Botanists have made a new census of terrestrial plants — only to find that with nearly 40% of them rare, or extremely rare, this may put food at risk.
And a second team of researchers, in a separate study, has established that some of these rare or vanishing species could include the wild relatives of some of the planet’s most popular vegetables.
The two studies matter. The first underlines yet another reason for new and determined conservation strategies to preserve the extraordinary natural variety and richness of life — the shorthand word that scientists use is biodiversity — already under pressure from the explosion in human numbers, the destruction of natural habitats and the looming catastrophe of climate change driven by rapidly rising global temperatures.
And the second study is simply a matter of the next lunch or dinner: many rare plants are survivors with the resources to adapt to change. In a fast-changing world, crop breeders may need to go back to the wild relatives to look for the genes that will keep the commercial carrots, courgettes, pumpkins and chili peppers on the grocery shelves.
US scientists and international colleagues report in the journal Science Advances that they worked for 10 years and compiled 20 million observational records to establish a simple plant census: the forests, grasslands, scrublands, tundra and swamps of the wild world are home to about 435,000 unique plant species.
“The wild relatives of crops are one of the key tools used to breed crops adapted to difficult conditions. Some of them are sure to disappear from their natural habitats without urgent action”
And of this huge number, a surprising 36.5% are “exceedingly rare.” By this, researchers mean that these species have been observed and recorded no more than five times in the last 300 years of systematic botanical research.
“According to ecological and evolutionary theory, we’d expect many species to be rare, but the actual observed number we found was pretty startling,” said Brian Enquist of the University of Arizona, who led the consortium. “There are many more rare species than we expected.”
The rare species were most likely to be clustered in what ecologists call hotspots: the northern Andes in South America, Costa Rica, South Africa, Madagascar and south-east Asia.
What these places have in common is that, over millions of years, they have maintained stable climates, and as the glaciers retreated at the end of the last Ice Age, these tropical mountains and valleys provided refuge for life’s variety.

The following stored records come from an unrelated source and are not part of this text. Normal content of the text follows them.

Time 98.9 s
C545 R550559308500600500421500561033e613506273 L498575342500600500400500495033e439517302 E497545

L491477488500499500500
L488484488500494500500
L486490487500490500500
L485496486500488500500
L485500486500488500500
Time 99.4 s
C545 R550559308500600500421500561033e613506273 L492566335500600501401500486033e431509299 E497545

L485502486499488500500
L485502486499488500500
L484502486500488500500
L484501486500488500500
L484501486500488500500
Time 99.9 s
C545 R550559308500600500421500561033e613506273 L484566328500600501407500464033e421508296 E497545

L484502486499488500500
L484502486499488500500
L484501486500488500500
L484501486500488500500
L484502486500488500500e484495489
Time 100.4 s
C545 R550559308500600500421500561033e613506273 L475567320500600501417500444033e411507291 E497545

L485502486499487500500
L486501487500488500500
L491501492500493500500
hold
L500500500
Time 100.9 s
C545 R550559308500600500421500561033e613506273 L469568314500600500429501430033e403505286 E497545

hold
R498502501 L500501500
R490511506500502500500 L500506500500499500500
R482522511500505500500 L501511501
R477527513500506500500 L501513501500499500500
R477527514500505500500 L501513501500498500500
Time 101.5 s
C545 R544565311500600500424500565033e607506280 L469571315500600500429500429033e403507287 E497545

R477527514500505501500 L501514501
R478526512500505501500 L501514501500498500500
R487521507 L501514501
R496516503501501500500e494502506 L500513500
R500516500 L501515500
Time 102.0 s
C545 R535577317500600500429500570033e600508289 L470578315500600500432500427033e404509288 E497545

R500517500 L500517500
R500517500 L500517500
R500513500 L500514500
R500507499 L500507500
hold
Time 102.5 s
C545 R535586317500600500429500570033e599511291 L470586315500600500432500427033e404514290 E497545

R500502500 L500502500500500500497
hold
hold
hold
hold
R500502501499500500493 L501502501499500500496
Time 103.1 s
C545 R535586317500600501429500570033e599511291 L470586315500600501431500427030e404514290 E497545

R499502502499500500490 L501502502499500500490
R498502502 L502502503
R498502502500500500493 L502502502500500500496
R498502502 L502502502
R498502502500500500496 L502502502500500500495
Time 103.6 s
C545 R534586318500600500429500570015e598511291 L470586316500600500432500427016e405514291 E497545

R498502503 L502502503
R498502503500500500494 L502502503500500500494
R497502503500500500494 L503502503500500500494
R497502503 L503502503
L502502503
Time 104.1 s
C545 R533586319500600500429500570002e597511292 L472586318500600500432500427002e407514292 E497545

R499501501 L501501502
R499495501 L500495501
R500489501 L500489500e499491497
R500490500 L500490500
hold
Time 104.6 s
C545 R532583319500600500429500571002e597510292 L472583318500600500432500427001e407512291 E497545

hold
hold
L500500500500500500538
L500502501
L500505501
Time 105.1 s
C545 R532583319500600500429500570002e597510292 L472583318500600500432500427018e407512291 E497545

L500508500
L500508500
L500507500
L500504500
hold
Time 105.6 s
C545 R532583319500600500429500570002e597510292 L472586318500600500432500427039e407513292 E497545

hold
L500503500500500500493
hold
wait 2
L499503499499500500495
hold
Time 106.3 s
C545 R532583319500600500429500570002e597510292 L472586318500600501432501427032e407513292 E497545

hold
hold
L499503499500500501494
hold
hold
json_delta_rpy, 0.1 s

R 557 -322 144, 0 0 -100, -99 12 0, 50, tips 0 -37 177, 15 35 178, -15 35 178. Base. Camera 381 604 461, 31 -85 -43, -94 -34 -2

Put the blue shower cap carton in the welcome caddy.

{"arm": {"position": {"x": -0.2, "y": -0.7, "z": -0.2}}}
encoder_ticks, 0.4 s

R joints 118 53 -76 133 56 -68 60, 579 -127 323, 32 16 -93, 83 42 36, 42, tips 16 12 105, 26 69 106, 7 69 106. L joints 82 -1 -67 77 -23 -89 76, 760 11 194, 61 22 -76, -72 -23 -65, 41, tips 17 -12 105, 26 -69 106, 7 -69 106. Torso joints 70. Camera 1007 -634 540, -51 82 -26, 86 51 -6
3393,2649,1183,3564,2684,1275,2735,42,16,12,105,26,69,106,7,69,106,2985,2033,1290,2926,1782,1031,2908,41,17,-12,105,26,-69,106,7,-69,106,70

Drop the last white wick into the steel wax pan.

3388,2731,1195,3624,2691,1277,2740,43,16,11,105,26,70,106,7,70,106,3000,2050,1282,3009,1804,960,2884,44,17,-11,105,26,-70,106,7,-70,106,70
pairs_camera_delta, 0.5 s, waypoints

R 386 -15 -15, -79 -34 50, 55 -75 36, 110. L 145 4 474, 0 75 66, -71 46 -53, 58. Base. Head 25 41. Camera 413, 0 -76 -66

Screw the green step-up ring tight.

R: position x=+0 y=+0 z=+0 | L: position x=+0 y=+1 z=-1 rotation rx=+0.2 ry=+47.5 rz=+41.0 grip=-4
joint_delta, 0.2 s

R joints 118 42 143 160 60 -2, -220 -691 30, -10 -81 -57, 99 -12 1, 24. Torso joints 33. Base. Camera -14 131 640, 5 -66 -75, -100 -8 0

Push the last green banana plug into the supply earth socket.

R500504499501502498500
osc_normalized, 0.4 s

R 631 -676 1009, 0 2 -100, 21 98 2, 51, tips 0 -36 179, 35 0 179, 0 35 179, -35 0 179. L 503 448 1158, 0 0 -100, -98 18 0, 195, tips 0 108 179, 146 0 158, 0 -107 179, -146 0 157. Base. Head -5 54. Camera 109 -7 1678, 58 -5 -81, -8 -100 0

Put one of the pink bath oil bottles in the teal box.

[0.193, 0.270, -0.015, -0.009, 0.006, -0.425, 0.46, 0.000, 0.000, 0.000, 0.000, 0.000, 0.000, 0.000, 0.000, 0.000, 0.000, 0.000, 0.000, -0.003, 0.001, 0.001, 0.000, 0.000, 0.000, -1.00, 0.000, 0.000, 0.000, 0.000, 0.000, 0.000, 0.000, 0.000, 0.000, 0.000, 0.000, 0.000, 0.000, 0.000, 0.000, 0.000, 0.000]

But these survivors may not enjoy a stable future, as ever higher levels of greenhouse gases are spilled into the atmosphere from human use of fossil fuels, and global temperatures continue to rise, and as human communities expand into what was once wilderness.
Significant Loss Ahead
“In many of these regions, there’s increasing human activity such as agriculture, cities and towns, land use and clearing,” said Professor Enquist.
“So that’s not exactly the best of news. If nothing is done, this all indicates that there will be a significant reduction in biodiversity — mainly in rare species — because their low numbers makes them more prone to extinction.”
Humans depend on the natural world for survival: biodiversity — plants, fungi, mammals, birds, fish, amphibians, reptiles and so on — provides all human nourishment, most of the medicines, fuels, fabrics and textiles that warm and shelter 7.7bn people, and at the same time maintains supplies of water, air, crop pollinators and so on.
But new research in the journal Plants, People, Planet confirms once again that many of the wild ancestors and cousins of the crops that nourish billions could be at risk.
And these wild relatives — which have survived climate shifts over millions of years — represent a vital resource for plant breeders anxious to cope with rapid global heating.
Unpreserved
The latest study confirms that 65% of wild pumpkins and more than 95% of wild chilli peppers are not formally preserved in any gene banks protected by conservation scientists.
“The wild relatives of crops are one of the key tools used to breed crops adapted to hotter, colder, drier, wetter, saltier and other difficult conditions,” said Colin Khoury of the International Centre for Tropical Agriculture.
“But they are impacted by habitat destruction, over-harvesting, climate change, pollution, invasive species and more. Some of them are sure to disappear from their natural habitats without urgent action.”
Dr Khoury and his colleagues have prepared a series of detailed maps of the range and distribution of the wild relatives of a range of important food species: the aim is to focus on the most effective kinds of protection for what, literally, could become tomorrow’s lunch in a world of rapid change.
“If they disappear, they are gone,” said Dr Khoury. “Extinction is forever, which is a loss not only in terms of their evolution and persistence on the planet, but also a loss to the future of our food.”